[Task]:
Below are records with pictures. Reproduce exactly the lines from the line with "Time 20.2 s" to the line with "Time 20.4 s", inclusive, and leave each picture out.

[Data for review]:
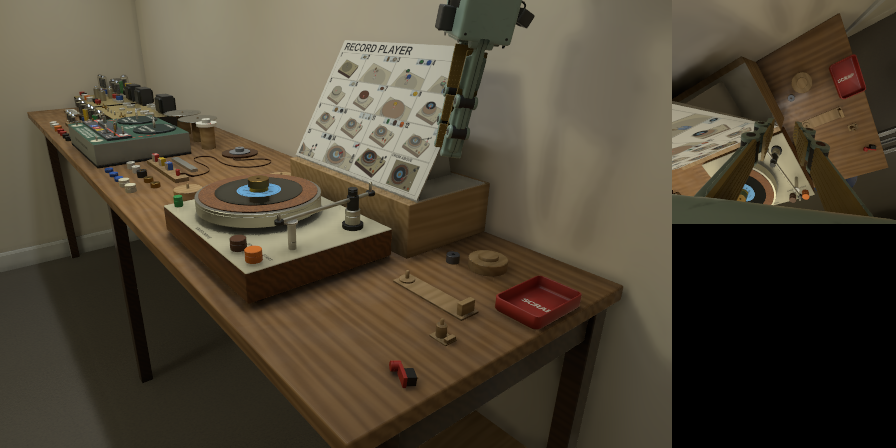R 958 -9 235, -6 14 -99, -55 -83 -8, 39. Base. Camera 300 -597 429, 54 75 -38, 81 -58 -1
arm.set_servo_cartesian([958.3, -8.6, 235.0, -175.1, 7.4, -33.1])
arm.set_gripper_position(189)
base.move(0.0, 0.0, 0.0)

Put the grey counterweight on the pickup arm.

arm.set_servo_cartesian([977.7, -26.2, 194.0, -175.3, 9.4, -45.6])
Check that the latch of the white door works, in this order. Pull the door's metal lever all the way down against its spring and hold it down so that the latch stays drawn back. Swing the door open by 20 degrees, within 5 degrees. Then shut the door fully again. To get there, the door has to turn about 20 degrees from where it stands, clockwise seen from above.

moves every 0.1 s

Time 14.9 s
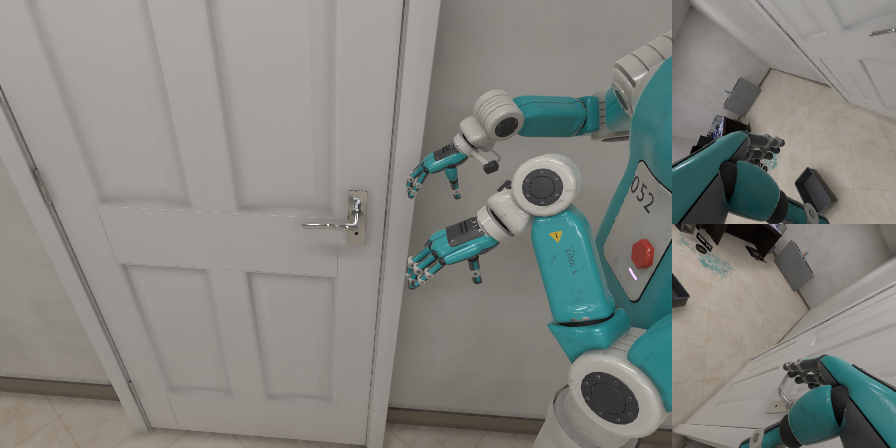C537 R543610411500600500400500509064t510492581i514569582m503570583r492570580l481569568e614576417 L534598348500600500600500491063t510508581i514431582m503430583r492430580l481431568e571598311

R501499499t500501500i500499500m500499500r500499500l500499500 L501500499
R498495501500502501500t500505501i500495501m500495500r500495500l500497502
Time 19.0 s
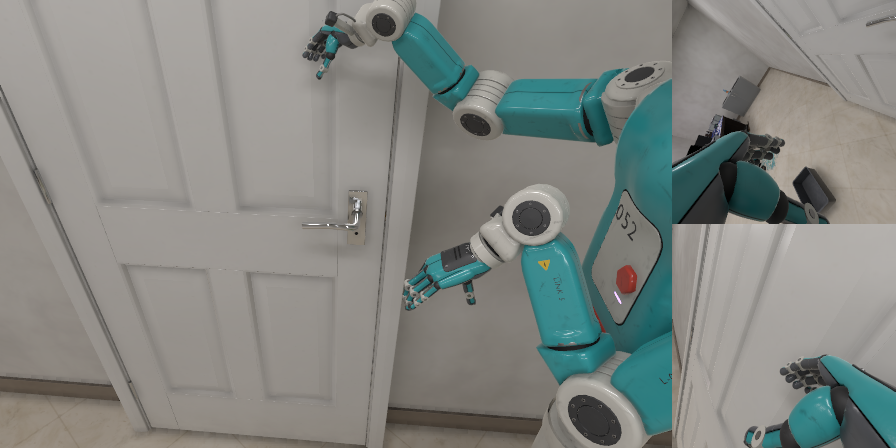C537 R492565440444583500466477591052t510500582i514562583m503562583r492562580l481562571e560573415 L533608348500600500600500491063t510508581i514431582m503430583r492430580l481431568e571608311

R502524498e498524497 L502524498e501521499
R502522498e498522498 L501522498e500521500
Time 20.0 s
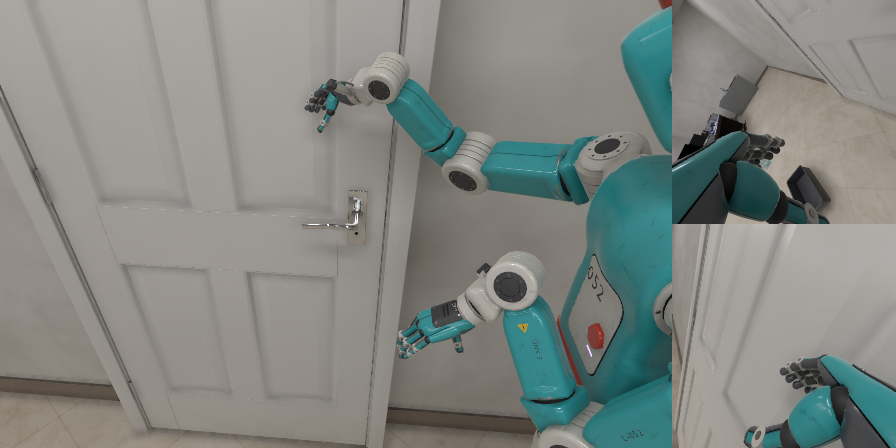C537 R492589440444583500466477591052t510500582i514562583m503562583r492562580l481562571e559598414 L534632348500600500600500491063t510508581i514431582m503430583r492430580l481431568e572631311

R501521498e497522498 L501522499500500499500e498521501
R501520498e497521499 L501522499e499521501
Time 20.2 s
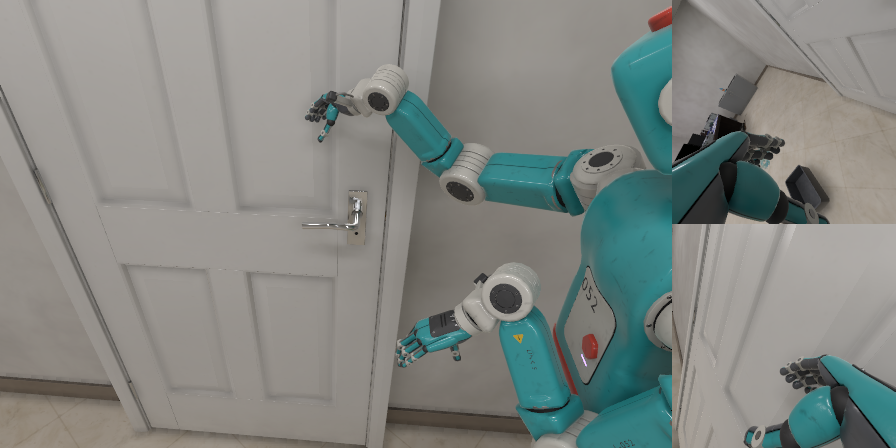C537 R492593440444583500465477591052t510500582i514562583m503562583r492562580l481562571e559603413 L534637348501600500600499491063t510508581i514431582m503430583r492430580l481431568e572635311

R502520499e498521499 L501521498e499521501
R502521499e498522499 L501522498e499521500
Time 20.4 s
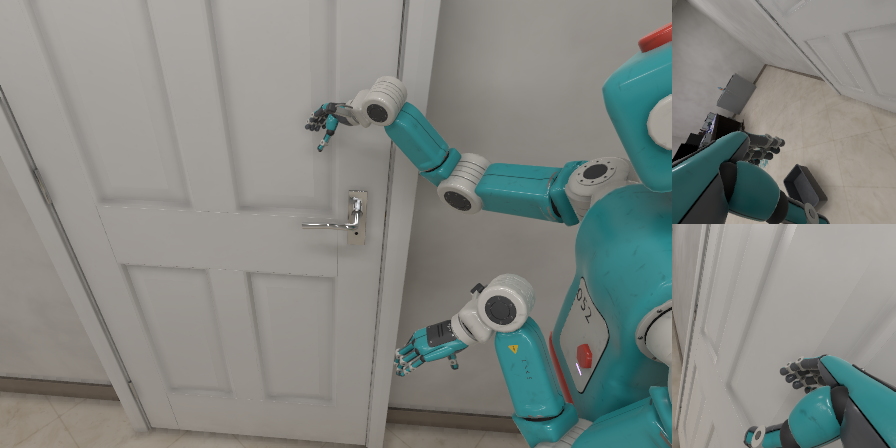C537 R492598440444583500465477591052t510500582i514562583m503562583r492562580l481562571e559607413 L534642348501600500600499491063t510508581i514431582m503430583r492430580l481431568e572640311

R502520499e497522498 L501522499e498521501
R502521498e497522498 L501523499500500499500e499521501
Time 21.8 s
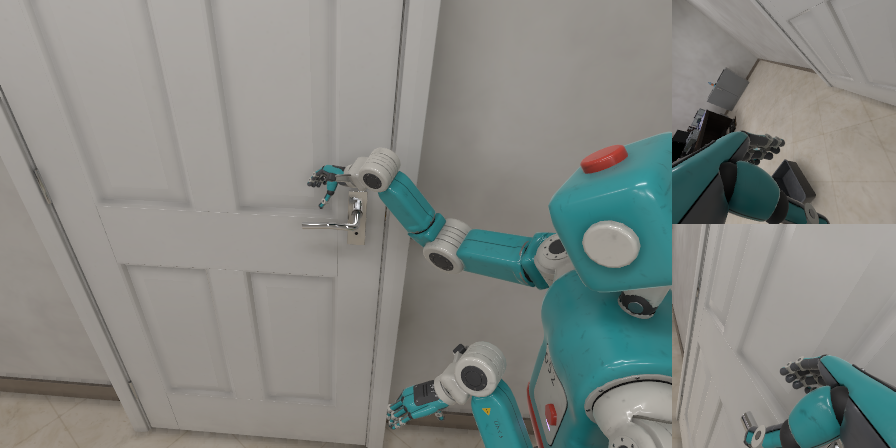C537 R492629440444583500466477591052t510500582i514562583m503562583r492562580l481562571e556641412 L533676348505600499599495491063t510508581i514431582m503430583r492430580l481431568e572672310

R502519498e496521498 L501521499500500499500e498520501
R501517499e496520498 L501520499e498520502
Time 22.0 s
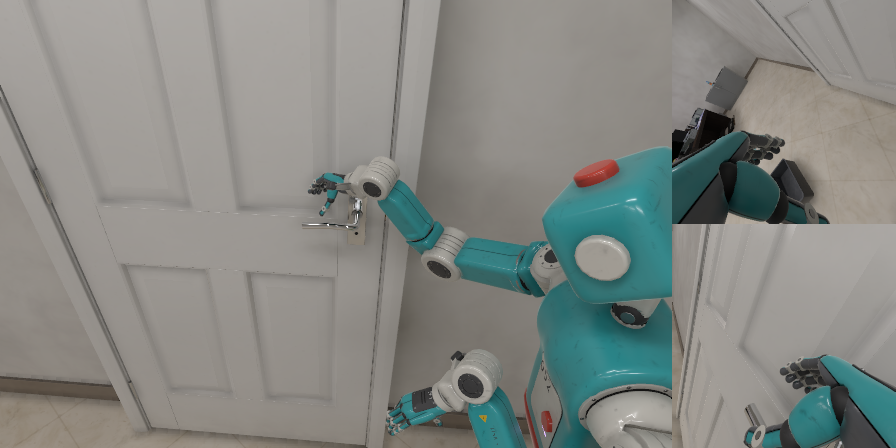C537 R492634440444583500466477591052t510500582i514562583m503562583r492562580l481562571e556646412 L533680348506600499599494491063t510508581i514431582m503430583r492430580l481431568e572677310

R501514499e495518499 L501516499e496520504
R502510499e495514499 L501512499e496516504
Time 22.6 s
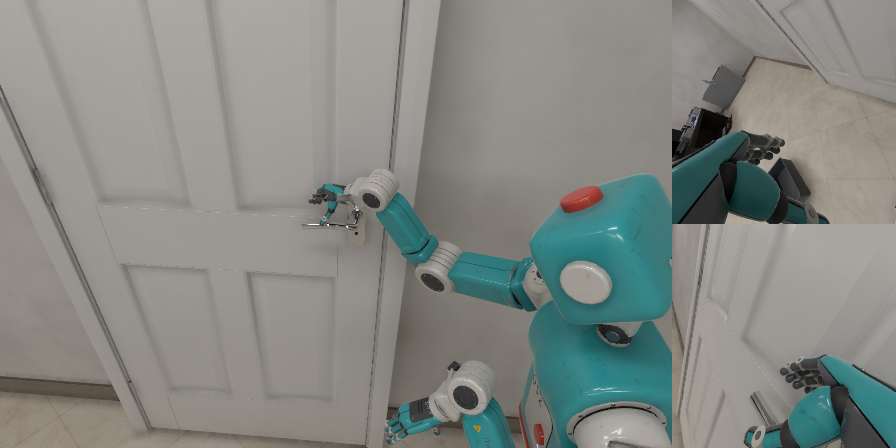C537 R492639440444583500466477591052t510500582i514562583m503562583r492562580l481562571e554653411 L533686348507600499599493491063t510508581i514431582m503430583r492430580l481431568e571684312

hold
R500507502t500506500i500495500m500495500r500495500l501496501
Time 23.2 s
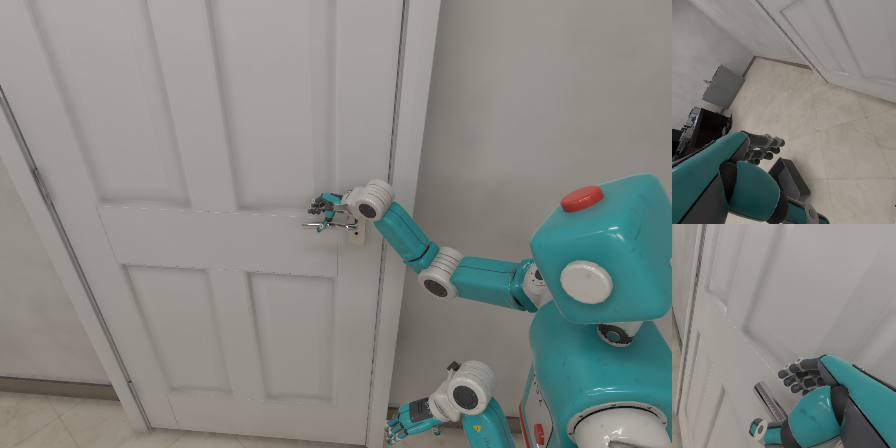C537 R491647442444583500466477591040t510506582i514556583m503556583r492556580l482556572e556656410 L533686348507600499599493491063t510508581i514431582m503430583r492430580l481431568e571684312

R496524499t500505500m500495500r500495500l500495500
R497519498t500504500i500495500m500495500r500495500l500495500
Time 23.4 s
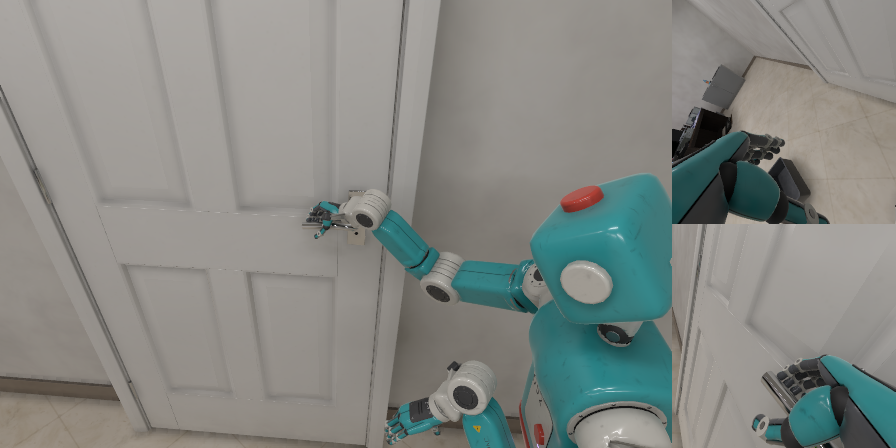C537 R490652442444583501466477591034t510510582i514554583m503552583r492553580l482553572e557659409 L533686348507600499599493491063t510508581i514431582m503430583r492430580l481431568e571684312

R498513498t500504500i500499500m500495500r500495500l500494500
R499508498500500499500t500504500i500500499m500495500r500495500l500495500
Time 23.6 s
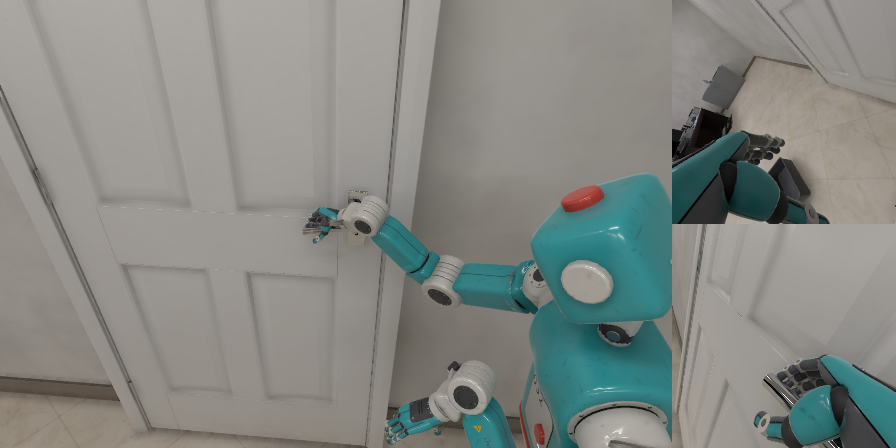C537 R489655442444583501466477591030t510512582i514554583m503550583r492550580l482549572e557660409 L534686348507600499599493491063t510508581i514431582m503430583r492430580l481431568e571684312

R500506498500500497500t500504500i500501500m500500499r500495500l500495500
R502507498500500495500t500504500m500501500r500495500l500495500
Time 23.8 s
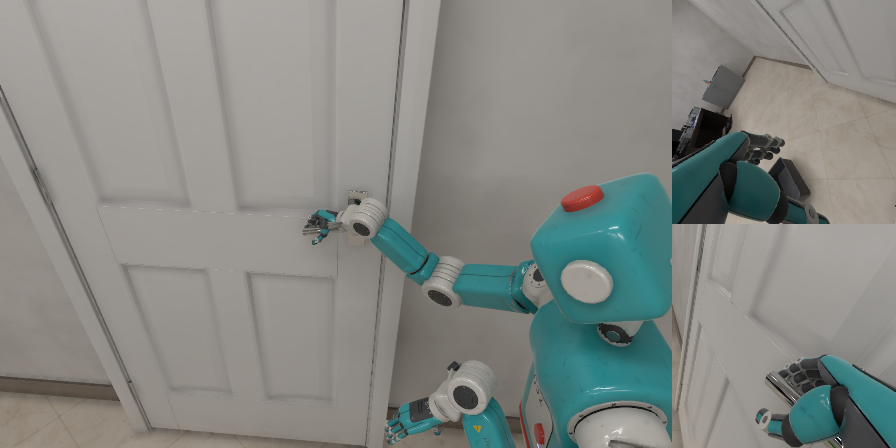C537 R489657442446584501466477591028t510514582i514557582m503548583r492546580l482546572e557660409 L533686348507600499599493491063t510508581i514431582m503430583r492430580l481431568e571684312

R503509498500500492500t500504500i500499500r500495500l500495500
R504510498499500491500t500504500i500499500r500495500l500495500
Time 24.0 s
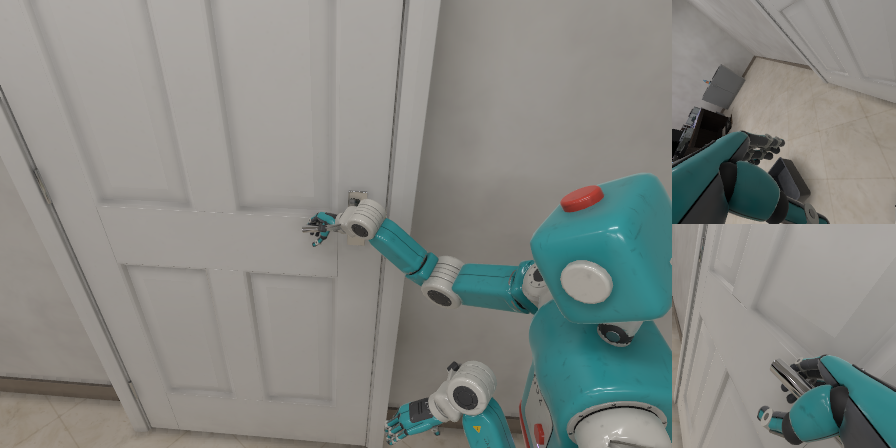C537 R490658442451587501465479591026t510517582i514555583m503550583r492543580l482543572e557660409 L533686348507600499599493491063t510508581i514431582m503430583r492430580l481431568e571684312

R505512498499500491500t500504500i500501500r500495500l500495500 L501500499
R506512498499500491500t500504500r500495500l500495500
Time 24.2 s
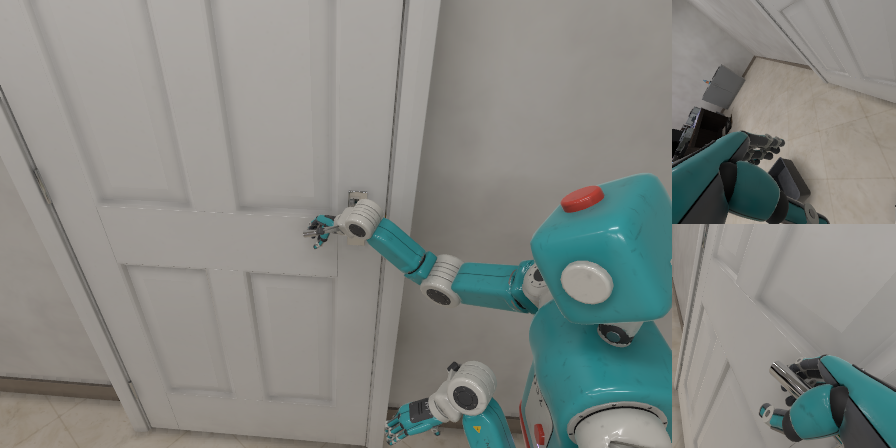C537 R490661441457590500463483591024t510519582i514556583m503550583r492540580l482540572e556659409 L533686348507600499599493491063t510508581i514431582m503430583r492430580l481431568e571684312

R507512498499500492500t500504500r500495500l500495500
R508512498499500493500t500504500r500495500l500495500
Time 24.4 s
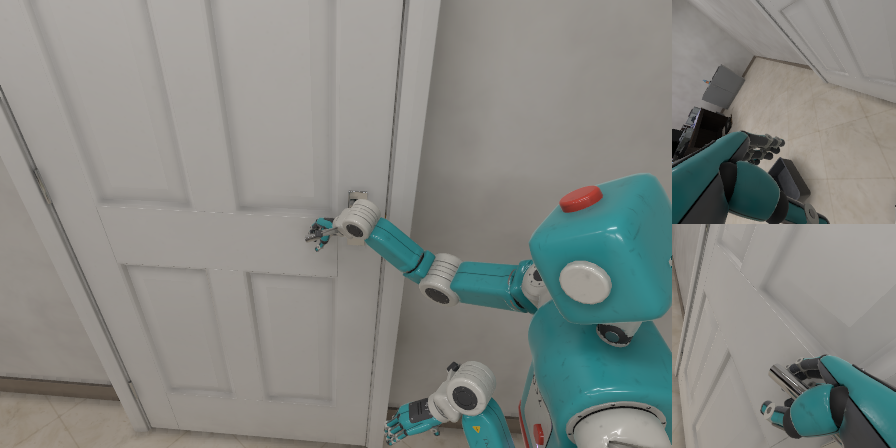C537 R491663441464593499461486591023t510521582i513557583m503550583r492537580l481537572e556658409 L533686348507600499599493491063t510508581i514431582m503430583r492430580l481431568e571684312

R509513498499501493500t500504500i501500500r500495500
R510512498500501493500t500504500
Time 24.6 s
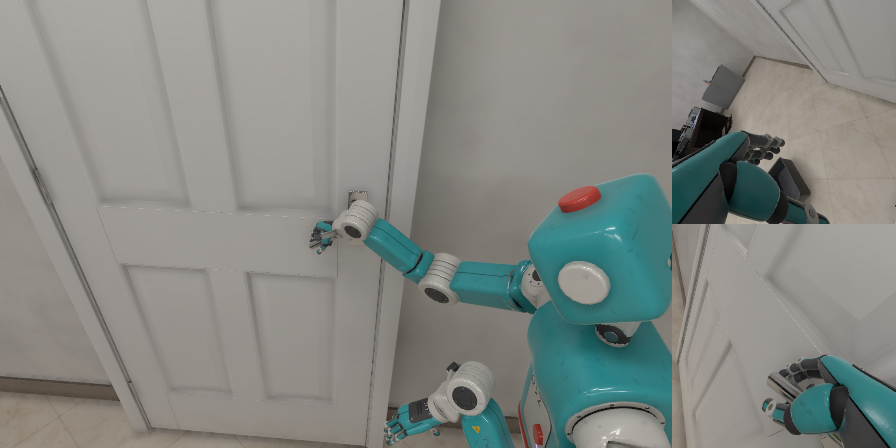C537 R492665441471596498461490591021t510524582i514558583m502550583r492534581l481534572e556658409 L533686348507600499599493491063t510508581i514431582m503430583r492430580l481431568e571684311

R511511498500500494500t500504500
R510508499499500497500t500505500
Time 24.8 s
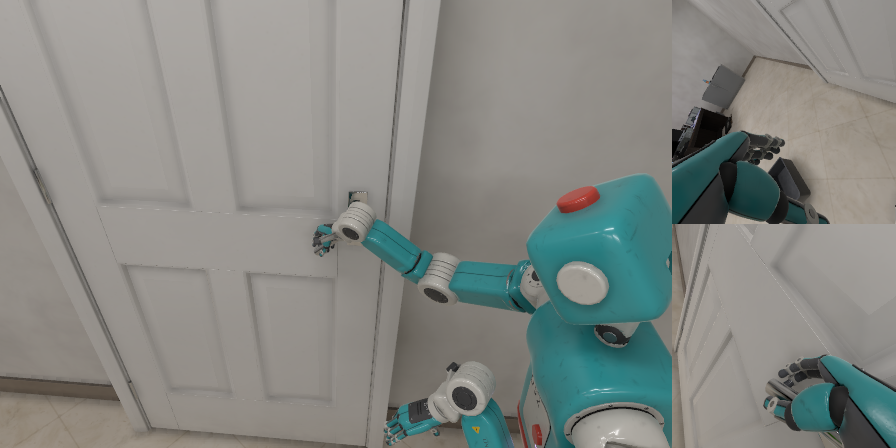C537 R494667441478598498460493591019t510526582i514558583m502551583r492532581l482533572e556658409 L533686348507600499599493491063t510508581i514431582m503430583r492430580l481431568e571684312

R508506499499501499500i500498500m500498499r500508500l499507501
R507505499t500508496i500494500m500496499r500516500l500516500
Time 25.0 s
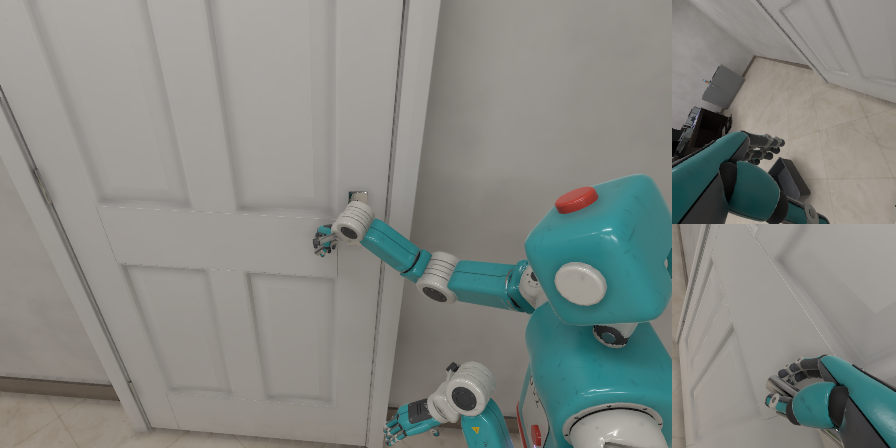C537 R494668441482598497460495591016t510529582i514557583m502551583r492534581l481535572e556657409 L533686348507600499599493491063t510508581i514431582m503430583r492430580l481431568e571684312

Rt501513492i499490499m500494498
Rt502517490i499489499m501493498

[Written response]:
Time 20.2 s
C537 R492593440444583500465477591052t510500582i514562583m503562583r492562580l481562571e559603413 L534637348501600500600499491063t510508581i514431582m503430583r492430580l481431568e572635311

R502520499e498521499 L501521498e499521501
R502521499e498522499 L501522498e499521500
Time 20.4 s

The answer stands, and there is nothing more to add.